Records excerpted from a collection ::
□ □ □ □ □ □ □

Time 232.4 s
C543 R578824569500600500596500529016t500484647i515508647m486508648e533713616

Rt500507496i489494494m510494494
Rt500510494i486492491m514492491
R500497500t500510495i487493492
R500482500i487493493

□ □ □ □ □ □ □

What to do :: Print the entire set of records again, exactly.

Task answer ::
Time 232.4 s
C543 R578824569500600500596500529016t500484647i515508647m486508648e533713616

Rt500507496i489494494m510494494
Rt500510494i486492491m514492491
R500497500t500510495i487493492
R500482500i487493493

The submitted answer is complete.